Absurda, terrible, injusta, la muerte de 51 pasajeros (que en su mayoria probablemente votaron a favor de este gobierno) en la tragedia ferroviaria de la estación Once posiblemente no haya sorprendido a los usuarios frecuentes de los trenes suburbanos, entre los que me cuento. Intimamente, sabemos que no hace falta investigar mucho para saber qué ha pasado. Las causas, para los usuarios, están a la vista. Y estaban a la vista desde hacía tiempo. Sólo había que abrir los ojos y querer ver.
No es el caso de la empresa concesionaria: TBA tiene oficinas en Retiro, pero les da la espalda a los trenes para ocuparse de la ventanilla que mira hacia el Gobierno. Por allí entran los millonarios subsidios.
El Gobierno, también los ignora: lo que importa es esa ventanilla por donde el dinero, como los trenes, corre en más de un sentido, según reconoció un empresario del sector a un empleado de la Auditoría General de la Nación, tal como relató Joaquín Morales Solá el domingo en este diario.
Lo que sí sorprendió, por su cinismo, por su frialdad, por su ceguera, y porque pareció ejecutada por autómatas, fue la reacción del Gobierno. Se le criticó a la Presidenta su silencio tras la tragedia. Las condolencias a los familiares de las víctimas, transmitidas por escrito, llegaron tarde. Pero Cristina Kirchner no estaba ausente. Al contrario, estaba muy ocupada trazando la estrategia por seguir para proteger lo único que parece preocuparle: su capital político.
Y lo hizo con aquellas armas que hasta ahora le han dado resultado: la victimización y el relato. Esta vez, sin embargo, fue demasiado lejos. Alguien debería haberle advertido que el relato y su escenificación, cuando se fuerzan más de la cuenta, se convierten en grotesco, en farsa.
¿Cómo calificar, si no, esa suerte de conferencia de prensa sin preguntas que protagonizaron el ministro Julio De Vido y el secretario de Transporte, Juan Pablo Schiavi, a 24 horas de la tragedia? "La Presidenta me ha instruido para que nos presentemos como particular querellante ante la Justicia a los efectos de defender el interés público", dijo, sin pestañear, De Vido.
Mientras tanto, el Gobierno y TBA intentaban cargar la responsabilidad que les cabe en las espaldas del maquinista.

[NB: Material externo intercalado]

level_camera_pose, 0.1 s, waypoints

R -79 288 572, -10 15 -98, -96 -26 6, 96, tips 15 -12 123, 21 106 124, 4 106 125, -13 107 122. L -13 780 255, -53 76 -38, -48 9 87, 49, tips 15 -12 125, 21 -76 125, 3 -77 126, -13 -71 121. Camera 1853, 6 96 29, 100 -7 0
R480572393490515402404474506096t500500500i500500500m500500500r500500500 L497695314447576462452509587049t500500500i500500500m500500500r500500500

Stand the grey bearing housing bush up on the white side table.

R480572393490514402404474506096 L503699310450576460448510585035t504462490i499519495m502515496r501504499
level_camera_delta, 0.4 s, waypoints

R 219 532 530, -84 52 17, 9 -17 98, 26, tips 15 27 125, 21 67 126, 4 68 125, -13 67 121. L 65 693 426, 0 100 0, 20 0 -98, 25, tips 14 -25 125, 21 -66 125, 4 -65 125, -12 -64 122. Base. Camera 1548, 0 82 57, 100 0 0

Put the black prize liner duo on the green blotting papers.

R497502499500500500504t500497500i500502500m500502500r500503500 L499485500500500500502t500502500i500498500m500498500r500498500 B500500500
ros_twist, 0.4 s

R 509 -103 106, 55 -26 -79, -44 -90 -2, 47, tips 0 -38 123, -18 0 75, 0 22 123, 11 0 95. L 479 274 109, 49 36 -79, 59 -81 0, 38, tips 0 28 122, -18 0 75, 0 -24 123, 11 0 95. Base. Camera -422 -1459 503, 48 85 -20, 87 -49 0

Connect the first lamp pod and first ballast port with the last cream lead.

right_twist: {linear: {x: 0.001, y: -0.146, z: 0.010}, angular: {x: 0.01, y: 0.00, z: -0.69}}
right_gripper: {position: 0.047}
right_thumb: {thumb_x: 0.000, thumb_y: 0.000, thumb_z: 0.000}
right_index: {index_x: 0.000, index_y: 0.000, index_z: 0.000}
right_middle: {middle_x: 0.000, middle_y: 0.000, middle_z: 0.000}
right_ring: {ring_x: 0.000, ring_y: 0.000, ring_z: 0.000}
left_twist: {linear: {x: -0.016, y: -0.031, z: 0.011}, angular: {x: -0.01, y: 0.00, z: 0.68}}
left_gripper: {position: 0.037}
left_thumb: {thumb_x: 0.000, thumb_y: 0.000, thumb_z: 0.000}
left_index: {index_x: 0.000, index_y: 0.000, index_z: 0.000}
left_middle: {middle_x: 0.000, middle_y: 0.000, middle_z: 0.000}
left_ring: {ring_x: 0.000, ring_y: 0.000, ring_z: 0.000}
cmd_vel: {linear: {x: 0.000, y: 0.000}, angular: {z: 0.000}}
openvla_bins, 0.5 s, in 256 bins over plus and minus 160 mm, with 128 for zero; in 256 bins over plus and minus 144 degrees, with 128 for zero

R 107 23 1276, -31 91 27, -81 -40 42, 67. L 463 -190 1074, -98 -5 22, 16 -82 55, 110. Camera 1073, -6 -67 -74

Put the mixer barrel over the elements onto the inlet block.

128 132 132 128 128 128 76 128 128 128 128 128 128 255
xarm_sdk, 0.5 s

El juez federal Claudio Bonadío, quien investiga el trágico accidente ferroviario de Once, denegó el pedido del Estado para presentarse como parte querellante en la causa.
Sorprendió el cinismo, pero más aún la torpeza.
El intento de la Casa Rosada de presentarse como una víctima más cuando es a todas luces responsable o corresponsable de las 51 vidas inútilmente perdidas pone en evidencia que el Gobierno ya no calibra bien la fuerza de sus armas y empieza a perder terreno en su lucha contra la realidad, que hoy le presenta varios frentes.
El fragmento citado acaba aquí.